A bord du Kon-Tiki. I.

Le Kon-Tiki est un radeau qui fut construit pour un jeune savant norvégien. Ce radeau, semblable à ceux des ancêtres des Indiens du Pérou, lui permit, avec cinq compagnons de traverser l'océan Pacifique, sans moteur et sans voiles, en se laissant entraîner par les courants.

Un jour, Knut eut sans le vouloir une petite séance de natation avec un requin. Il nous était interdit de nous éloigner pendant notre bain, à cause de la déviation du radeau, et à cause des requins. Mais un jour où la mer était particulièrement calme et où nous venions d'attraper les requins qui nous avaient suivis, une rapide trempette fut permise. Knut plongea le premier. Il s'était beaucoup éloigné avant de remonter à la surface pour revenir en nageant le crawl. A ce moment, nous vîmes une ombre plus grande que son corps monter derrière lui. Nous lançames un cri d'alarme, et il se dirigea de toutes ses forces vers le bord du radeau. Mais l'ombre appartenait à un nageur encore plus remarquable qui, s'élançant des profondeurs, gagnait sur Knut. Ils atteignirent l'embarcation en même temps. Un requin immense glissa sous le ventre de Knut, pendant que celui-ci grimpait à bord. Le requin s'arrêta tout à côté du radeau, nous lui donnâmes une bonne petite tête de dorade pour le remercier de n'avoir pas happé notre camarade.

Un divertissement très mouvementé consistait à attraper un requin par la queue. Il fallait d'abord lui donner à manger. Il était toujours prêt à sortir carrément la tête de l'eau si on lui offrait un bon morceau. Quand il se tournait ensuite tranquillement au moment de plonger, sa queue, frétillant au-dessus de l'eau, était facile à saisir. La peau offre autant de prise que du papier de verre, et il y a au bout de sa queue une échancrure qui semble n'être faite que pour permettre de mieux l'attraper. Une fois qu'on le tenait par là, on ne risquait plus de le lâcher. Il suffisait alors d'un mouvement brusque, pour tirer la plus grande partie possible de la queue par dessus bord. Pendant une seconde ou deux, le requin n'y comprenait rien, puis il se mettait à se tordre et à se débattre.

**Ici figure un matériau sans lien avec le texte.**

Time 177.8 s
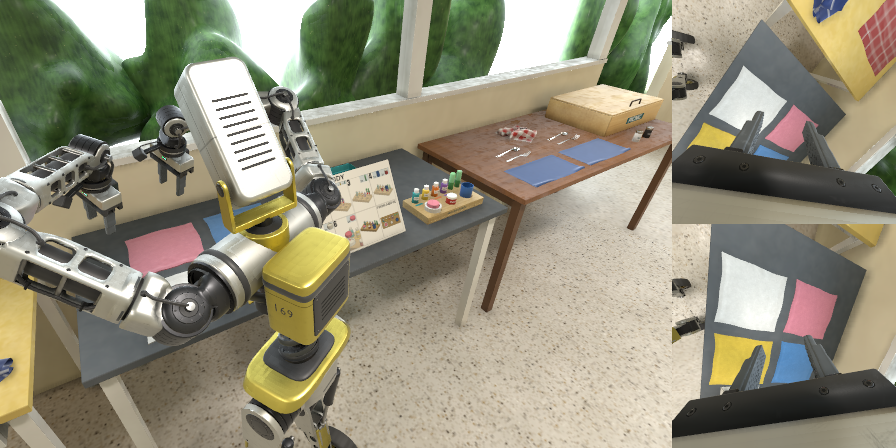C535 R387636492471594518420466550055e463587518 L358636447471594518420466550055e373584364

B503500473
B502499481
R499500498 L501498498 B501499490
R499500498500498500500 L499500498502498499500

Mais un requin ne peut remuer vite sans l'aide de sa queue. Après quelques secousses désespérées, pendant lesquelles il fallait tenir bon, l'animal se décourageait et pendait comme ankylosé. Nous devions en profiter pour le hâler de toutes nos forces. Nous arrivions rarement à sortir de l'eau plus de la moitié du lourd poisson; mais alors, il se ranimait et faisait le reste de la besogne tout seul. Par des mouvements violents, il arrivait à retourner sa tête et à la poser sur le radeau. Il fallait s'écarter le plus vite possible, si l'on voulait sauver ses jambes. Car à ce moment, le requin n'était pas d'humeur aimable. Bondissant dans tous les sens, il frappait avec sa queue comme avec un marteau. L'énorme gueule s'ouvrait largement et les rangées de dents claquaient en l'air, essayant de saisir tout ce qui passait à leur portée.

Le perroquet était ravi quand nous avions un requin sur le pont. Il sortait de la cabine de bambou et, grimpant le long du mur, allait chercher sur le toit de palmes, un bon poste d'observation, à l'abri du danger. Une fois perché là, il secouait la tête ou sautillait d'un bout à l'autre du faîte du toit, en criant d'enthousiasme. Il était vite devenu un excellent marin, toujours débordant de gaieté. Nous comptions que nous étions sept à bord, nous six et le perroquet. La nuit, le perroquet rentrait dans sa cage, sous le plafond de la cabine, mais le jour, il se pavanait sur le pont, ou bien se suspendait au mât et aux cordages en exécutant des tours d'acrobatie. La bonne humeur et le brillant coloris du perroquet firent nos délices pendant deux mois, mais un jour, une grosse lame arrivant de l'arrière, l'emporta au moment où il descendait du mât. Quand nous nous aperçumes que notre ami était tombé à la mer, il était trop tard. Le Kon-Tiki ne pouvait ni s'arrêter, ni tourner.